Aumento del reclutamiento infantil
Un informe reciente de International Crisis Group alerta que el reclutamiento de menores de edad por parte de grupos armados y criminales en Colombia ha aumentado de manera alarmante, al punto que más de la mitad de los nuevos reclutas podrían ser niños y adolescentes. Esta tendencia refleja una transformación profunda en la dinámica del conflicto armado en el país y pone en riesgo a miles de jóvenes en zonas afectadas por la violencia.
Según el reporte, es probable que actualmente más de mil menores estén integrados en las filas de distintas organizaciones armadas ilegales, donde son utilizados en combate de alto riesgo y otras funciones peligrosas, en muchos casos sin entrenamiento y expuestos a violencia extrema. Esta presencia creciente de menores no solo demuestra la magnitud del fenómeno, sino también la instrumentalización de los niños para controlar territorios y enfrentar a sus rivales.
El documento subraya que todas las grandes estructuras armadas del país —incluidas las disidencias de las FARC, el Ejército de Liberación Nacional (ELN) y el Clan del Golfo— reclutan menores sin excepción, llegando en algunos grupos a que más de un tercio de sus combatientes sean menores de edad.
Además, el modo de captación ha cambiado con el paso del tiempo: mientras que en décadas anteriores predominaban los secuestros forzados, hoy se observa una estrategia basada en engaños y falsas promesas de dinero, estatus o protección, así como vínculos sentimentales, influencias que se aprovechan especialmente en zonas rurales y entre comunidades indígenas y afrodescendientes.

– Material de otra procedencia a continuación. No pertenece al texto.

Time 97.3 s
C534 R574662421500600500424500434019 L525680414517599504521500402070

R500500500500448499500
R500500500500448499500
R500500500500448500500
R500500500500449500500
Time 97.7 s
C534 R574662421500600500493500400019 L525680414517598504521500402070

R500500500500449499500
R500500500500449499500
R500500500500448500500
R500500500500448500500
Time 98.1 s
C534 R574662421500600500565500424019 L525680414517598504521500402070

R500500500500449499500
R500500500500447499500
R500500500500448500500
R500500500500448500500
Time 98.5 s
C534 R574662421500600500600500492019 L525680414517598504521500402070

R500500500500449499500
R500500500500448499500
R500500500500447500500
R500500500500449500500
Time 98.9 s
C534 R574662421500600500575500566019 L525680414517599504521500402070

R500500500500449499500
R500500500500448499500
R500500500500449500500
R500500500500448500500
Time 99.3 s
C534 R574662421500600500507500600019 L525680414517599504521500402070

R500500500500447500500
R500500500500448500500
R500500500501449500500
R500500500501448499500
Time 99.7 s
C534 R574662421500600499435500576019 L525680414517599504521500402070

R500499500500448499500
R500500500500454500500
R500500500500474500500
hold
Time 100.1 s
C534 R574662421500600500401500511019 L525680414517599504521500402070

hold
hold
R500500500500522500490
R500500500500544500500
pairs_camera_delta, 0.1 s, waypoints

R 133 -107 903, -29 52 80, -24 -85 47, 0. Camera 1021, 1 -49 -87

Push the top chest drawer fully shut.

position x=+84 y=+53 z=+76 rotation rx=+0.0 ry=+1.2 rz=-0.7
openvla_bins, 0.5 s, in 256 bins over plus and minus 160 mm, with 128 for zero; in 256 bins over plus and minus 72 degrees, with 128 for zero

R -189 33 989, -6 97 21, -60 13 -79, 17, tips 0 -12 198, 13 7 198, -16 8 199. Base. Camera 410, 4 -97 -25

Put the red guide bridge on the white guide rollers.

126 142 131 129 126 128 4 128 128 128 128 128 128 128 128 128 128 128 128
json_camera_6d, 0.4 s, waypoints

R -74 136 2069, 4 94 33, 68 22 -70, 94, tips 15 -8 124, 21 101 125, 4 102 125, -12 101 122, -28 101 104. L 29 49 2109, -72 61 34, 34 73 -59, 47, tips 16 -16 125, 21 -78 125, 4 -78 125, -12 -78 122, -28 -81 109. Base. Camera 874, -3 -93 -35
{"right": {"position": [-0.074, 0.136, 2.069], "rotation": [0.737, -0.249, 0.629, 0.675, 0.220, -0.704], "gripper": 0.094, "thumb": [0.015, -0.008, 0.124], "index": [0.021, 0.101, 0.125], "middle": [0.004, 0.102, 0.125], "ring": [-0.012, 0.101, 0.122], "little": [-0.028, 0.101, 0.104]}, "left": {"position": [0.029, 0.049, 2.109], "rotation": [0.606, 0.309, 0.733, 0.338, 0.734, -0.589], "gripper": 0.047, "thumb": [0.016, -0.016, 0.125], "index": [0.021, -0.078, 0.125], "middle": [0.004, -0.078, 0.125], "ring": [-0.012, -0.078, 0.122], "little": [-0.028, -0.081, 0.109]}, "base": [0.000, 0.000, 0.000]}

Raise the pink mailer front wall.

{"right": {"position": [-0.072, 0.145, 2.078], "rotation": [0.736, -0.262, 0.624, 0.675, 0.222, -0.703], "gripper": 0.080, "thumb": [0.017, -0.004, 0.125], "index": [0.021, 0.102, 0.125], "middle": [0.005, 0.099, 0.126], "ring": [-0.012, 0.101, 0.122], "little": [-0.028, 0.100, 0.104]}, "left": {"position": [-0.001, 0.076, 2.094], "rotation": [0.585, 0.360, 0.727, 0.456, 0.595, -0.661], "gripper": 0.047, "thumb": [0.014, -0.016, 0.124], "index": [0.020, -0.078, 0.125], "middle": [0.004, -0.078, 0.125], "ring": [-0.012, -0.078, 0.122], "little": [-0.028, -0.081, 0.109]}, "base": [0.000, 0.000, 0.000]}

El informe vincula este fenómeno con la evolución del conflicto tras la firma del acuerdo de paz de 2016, ya que la salida de la antigua guerrilla dejó vacíos de poder en territorios estratégicos que otros actores han buscado ocupar, intensificando la competencia criminal. El reclutamiento infantil no solo expone a los menores a situaciones de violencia extrema, sino que también debilita la resistencia de las comunidades y dificulta que las familias denuncien por temor a represalias.